Azure ML Platform has the bases covered when it comes to API, SDK, and CLI. Also, the company provides pre-made connectors for MLflow, DataBricks, GitHub Actions, and VS Code. Otherwise, Microsoft expects users to fully rely on the platform’s native capabilities, which are rather extensive, as well as tools provided by the company’s partners. Google AI Platform similarly has a well- documented API, SDK, and CLI. However, we didn’t find any data about native connectors at the time of research.

Valohai and Spell are both proprietary platforms with a closed product ecosystem. Valohai has a documented CLI and partially documented API, primarily covering data injections. SDK does not seem to be available at the moment. Spell, on the other hand, has a documented SDK and CLI but lacks an API. Between the two, the platforms support only 4 integrations.

Gradient are at the tail of the list. Gradient supports both CLI and SDK, but no API. It looks like Gradient prioritizes in-house feature development over third- party integrations and does not empower users to add custom extentions.

In 2020, 44% of leaders in AI adoption used a standardized toolset to create production-ready data pipelines. Thus, we decided to analyze how different vendors deliver on that need. In particular, we assessed which native functionality (if any) the platform provides for building data ingestion pipelines and whether the vendor supports feature store and data registry creation.

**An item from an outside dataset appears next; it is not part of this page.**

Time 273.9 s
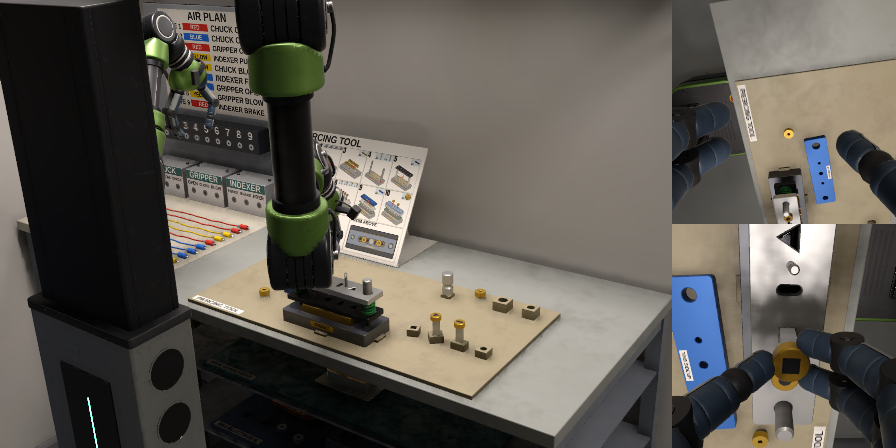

• Feature store is a centralized storage unit for collecting, organizing, managing, and serving all feature values that were obtained from raw data.
• Data registry is a centralized storage unit for hosting different versions of datasets alongside meta information.

Neu.ro turned out to be the leader of the pack. The platform supports integrations with different data registry backends. However, it doesn’t support custom feature store development. If this option is critical for you, AWS SageMaker or Google AI have more advanced feature store capabilities. The platform provides tools for building purpose-built repositories for storing and retrieving ML features. Data registry is another rarely supported feature, only provided as a managed service by Neu.ro.

In terms of data ingestion, Azure Machine Learning has the most diverse capabilities. With Azure, you have virtually no limits on data sources. However, you are prompted to use Azure Data Factory to set up data integration and transformations, plus configure Azure DevOps or GitHub for integration within web services and other services.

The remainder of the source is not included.